Our next great challenge may be one that we have not worried about in many years: weight gain and obesity. General population trends of aging, obesity, and its complications improve the likelihood that more obese residents will enter long-term care facilities for both short-term rehabilitation and long-term stays. Decreased activity levels, the abundance of great-tasting food choices, larger portion sizes, and increased consumption of calorie-dense foods all contribute to create the potential for weight gain. In the older adult population, chronic illness, psychosocial factors, and certain medications such as steroids and antidepressants may also contribute.

Obesity and Disease Risk in Older Adults

From 1991 to 2000, the obesity rates of older Americans rose dramatically. Approximately 14.7% of older adults aged 60–69 and 11.4% of those over 70 years of age were considered obese in 1991. Those rates increased to 22.9% and 15.5% in 2000, an increase of 56% and 36%, respectively (1).1

Table. Obesity Rates, 1991 and 2000

Age

Percentage of obesity in 1991

Percentage of obesity in 2000

Rate of increase from 1991 to 2000

60—70

14.7%

22.9%

56%

>70

11.4%

15.5%

36%

Along with higher rates of obesity, older Americans are experiencing higher rates of obesity-related diseases. Obesity is a risk factor for four of the ten leading causes of death in the United States: coronary heart disease, type 2 diabetes, stroke, and several types of cancer. In addition, obese older adults report more limits to activity levels and more feelings of sadness and hopelessness than their more normal weight counterparts.2

Adults who are overweight are at increased risk of developing debilitating diseases, and as obesity levels increase so does the incidence of disease. Risk increases even further when overweight and obesity are combined with a high waist circumference.3

Estimates indicate that 70% of diabetes risk in the United States can be attributed to excess weight. There is a 41.9% higher prevalence of hypertension in obese men and a 37.8% higher prevalence in obese women. High blood cholesterol levels are 22% more likely in obese men and 27% more likely in obese women than their normal weight counterparts.4

Because of the relationship between obesity and the development of diseases and complications, costs associated with obesity are on the rise. A recent study revealed that 70-year-old obese adults would live about the same length of time as their normal weight counterparts. However, the obese adults would enjoy fewer disability free years of life and have higher rates of high blood pressure, heart disease, and diabetes. They would also cost the Medicare system about 34% more than their healthier, normal weight counterparts.1

Preventing Weight Gain

Regulatory requirements for menu guidelines challenge facilities to provide nutritious, well-balanced meals that are not overabundant in calories. It takes skill to develop a menu that provides all the required food items; balances color, flavor, and texture; and still keeps calories in line.
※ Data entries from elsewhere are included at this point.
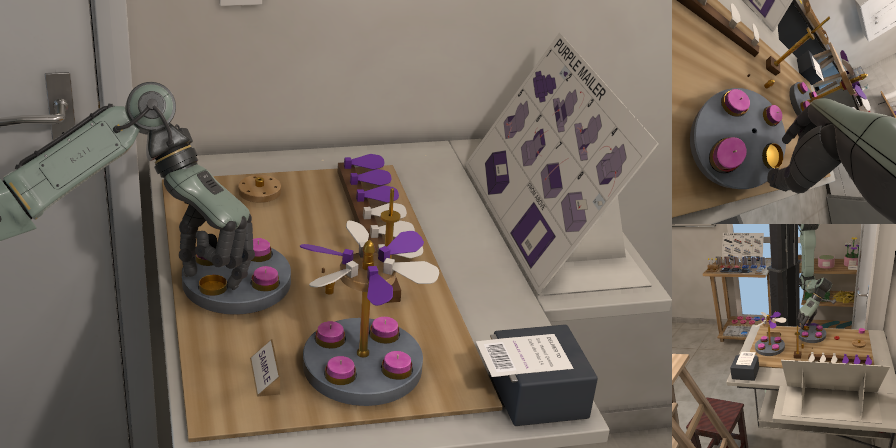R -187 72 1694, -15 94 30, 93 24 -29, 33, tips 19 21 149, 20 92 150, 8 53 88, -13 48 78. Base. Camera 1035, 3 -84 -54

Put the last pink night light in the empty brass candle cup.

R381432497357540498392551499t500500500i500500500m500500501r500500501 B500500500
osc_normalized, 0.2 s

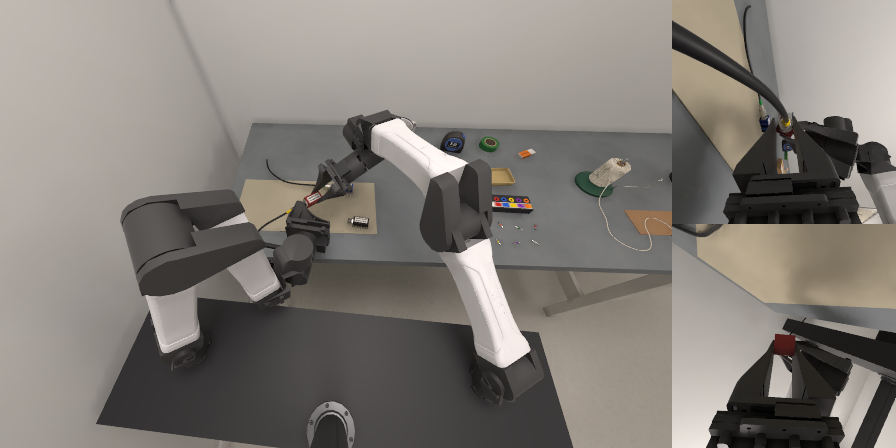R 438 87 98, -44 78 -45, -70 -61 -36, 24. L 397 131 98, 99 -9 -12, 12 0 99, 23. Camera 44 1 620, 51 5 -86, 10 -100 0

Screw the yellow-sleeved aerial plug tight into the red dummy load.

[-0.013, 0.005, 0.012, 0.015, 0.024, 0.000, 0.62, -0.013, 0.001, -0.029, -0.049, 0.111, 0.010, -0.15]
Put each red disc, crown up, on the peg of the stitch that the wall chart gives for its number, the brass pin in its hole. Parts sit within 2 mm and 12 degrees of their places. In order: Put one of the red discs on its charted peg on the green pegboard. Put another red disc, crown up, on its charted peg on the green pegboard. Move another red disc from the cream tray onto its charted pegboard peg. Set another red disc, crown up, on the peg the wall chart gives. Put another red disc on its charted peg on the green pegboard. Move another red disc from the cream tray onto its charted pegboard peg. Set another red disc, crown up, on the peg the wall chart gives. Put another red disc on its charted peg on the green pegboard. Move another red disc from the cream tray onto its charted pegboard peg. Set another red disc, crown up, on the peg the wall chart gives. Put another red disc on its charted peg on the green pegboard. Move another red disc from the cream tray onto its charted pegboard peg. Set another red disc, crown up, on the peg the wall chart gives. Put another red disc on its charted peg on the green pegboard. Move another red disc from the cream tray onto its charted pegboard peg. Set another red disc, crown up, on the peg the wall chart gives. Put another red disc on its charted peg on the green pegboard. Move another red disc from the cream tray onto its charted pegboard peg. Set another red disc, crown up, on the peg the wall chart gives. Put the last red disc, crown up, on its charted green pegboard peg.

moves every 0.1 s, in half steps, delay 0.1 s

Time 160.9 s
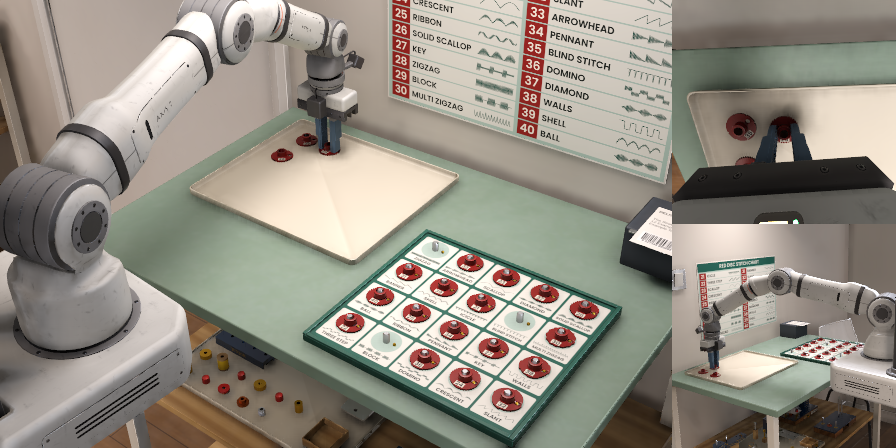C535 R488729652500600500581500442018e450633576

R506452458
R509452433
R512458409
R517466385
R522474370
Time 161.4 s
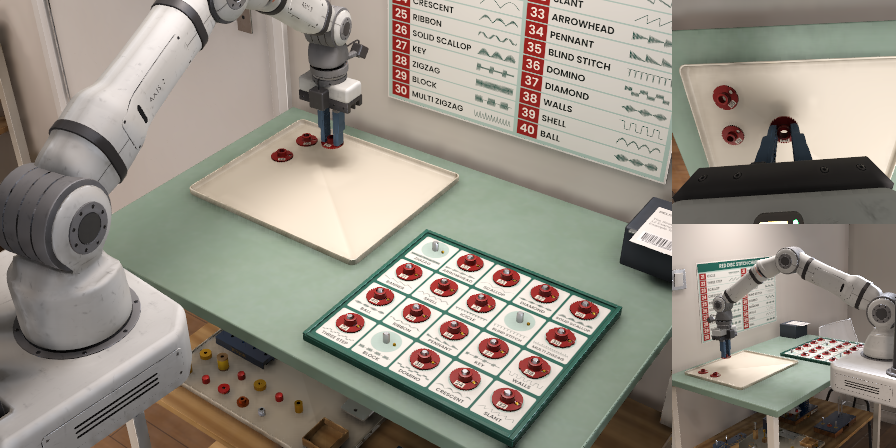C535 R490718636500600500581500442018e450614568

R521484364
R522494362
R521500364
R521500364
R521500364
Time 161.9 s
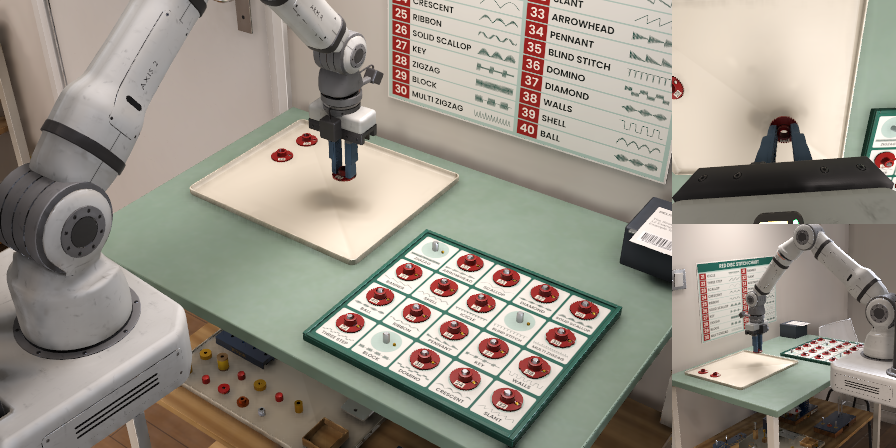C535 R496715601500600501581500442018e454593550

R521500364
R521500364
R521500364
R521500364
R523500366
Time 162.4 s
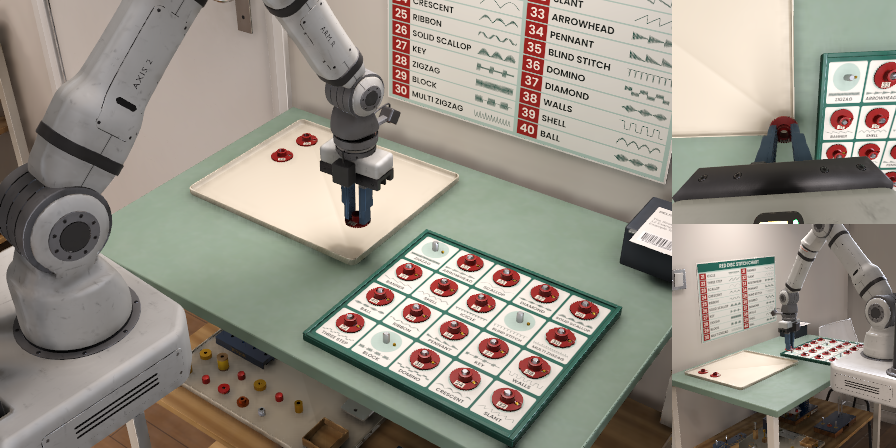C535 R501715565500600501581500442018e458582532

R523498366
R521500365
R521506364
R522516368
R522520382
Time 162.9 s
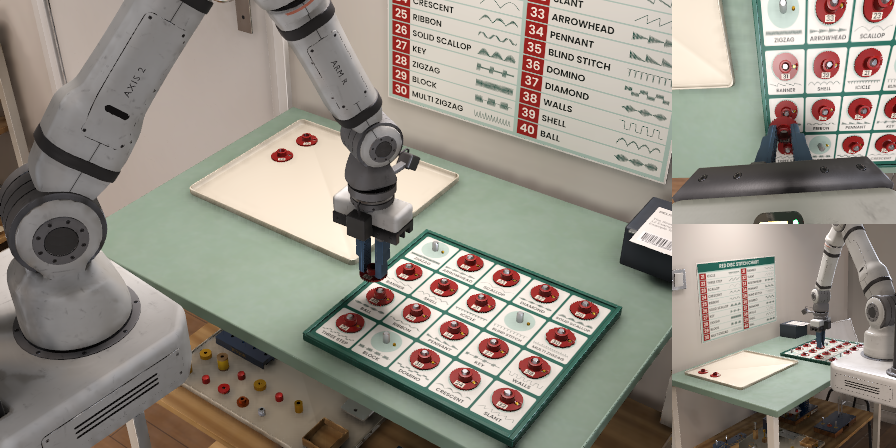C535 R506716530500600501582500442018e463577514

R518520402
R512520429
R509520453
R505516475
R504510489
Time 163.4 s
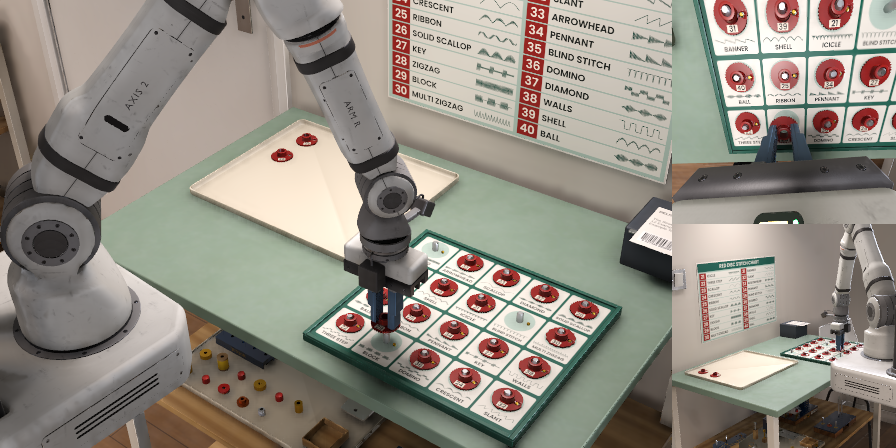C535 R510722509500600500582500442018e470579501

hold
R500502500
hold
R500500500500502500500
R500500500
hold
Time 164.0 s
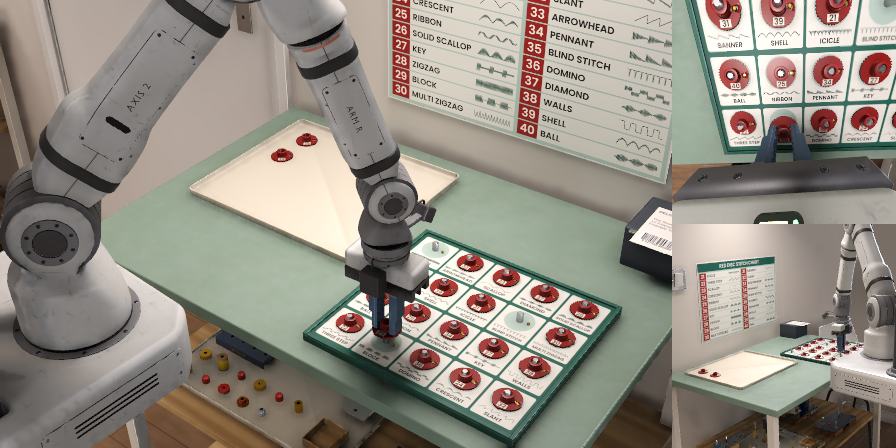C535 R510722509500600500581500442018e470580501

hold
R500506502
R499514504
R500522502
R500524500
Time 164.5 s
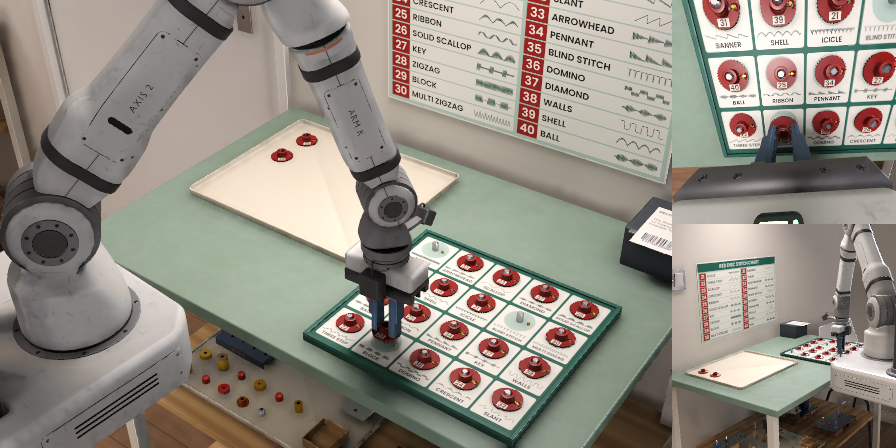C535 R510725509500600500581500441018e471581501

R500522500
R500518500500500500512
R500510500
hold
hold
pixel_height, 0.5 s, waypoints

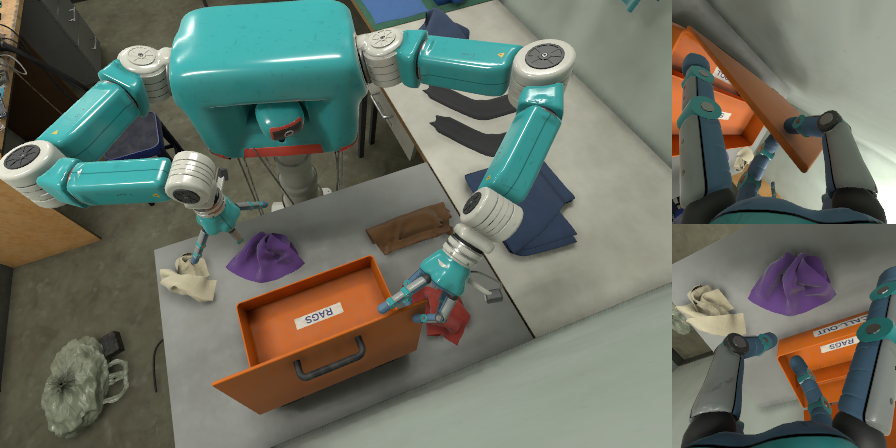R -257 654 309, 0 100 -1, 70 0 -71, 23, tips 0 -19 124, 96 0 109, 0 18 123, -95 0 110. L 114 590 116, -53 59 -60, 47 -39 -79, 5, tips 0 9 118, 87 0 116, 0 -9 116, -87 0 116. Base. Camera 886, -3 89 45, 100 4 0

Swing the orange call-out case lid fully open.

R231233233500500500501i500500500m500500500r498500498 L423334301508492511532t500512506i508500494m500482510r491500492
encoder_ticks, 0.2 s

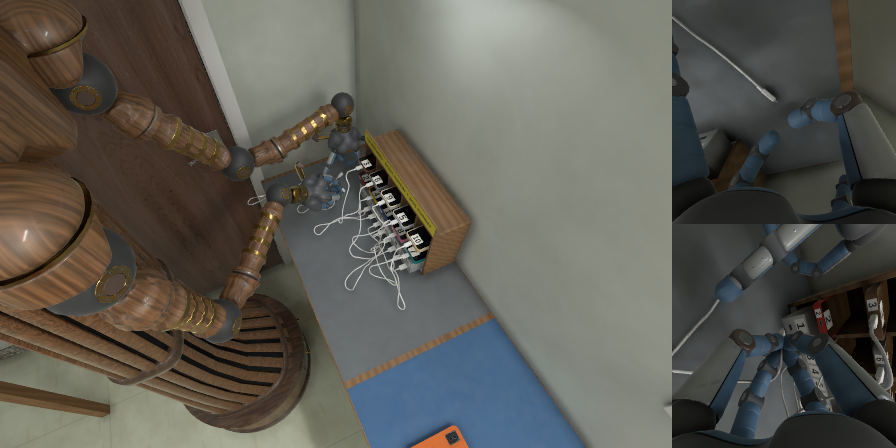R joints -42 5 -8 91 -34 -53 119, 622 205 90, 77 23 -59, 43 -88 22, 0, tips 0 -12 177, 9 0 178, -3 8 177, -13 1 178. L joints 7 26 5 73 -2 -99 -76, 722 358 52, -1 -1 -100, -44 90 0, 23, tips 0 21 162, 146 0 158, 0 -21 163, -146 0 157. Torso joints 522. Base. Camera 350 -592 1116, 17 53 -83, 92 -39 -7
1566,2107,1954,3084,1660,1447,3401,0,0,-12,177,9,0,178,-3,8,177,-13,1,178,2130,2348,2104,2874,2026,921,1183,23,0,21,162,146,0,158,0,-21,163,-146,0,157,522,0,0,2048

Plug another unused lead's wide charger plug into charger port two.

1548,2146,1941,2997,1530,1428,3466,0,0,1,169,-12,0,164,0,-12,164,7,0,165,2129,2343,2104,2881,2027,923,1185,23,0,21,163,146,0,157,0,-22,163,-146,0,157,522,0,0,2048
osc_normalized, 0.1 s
Sedentary lifestyles result in the need for fewer calories and thus contribute to weight gain. In addition, when residents are first admitted to a facility, the temptation to overeat may be overwhelming. This is especially true if they have come from a setting where access to food was a problem and are now in a setting that offers high-quality food with a multitude of choices.

As many of us have experienced firsthand, it's easier to gain weight than to lose it. Careful nutrition screening and weight monitoring can alert facility staff and attending physicians to potential problems with weight gain. Early identification allows the opportunity to provide nutrition counseling, encourage increased activity, and/or offer a special diet for weight control.

Advantages of Weight Loss

For residents who are struggling with obesity, weight loss may help reduce the risk of chronic disease, and for those who already have the disease, weight loss may help to control those diseases that tend to be worsened by obesity.

The National Heart, Lung, and Blood Institute summarizes the advantages of weight loss well in its review of the evidence-based research and recommendations3:

  • Blood Pressure: “Weight loss is recommended to lower elevated blood pressure in overweight and obese persons with high blood pressure.”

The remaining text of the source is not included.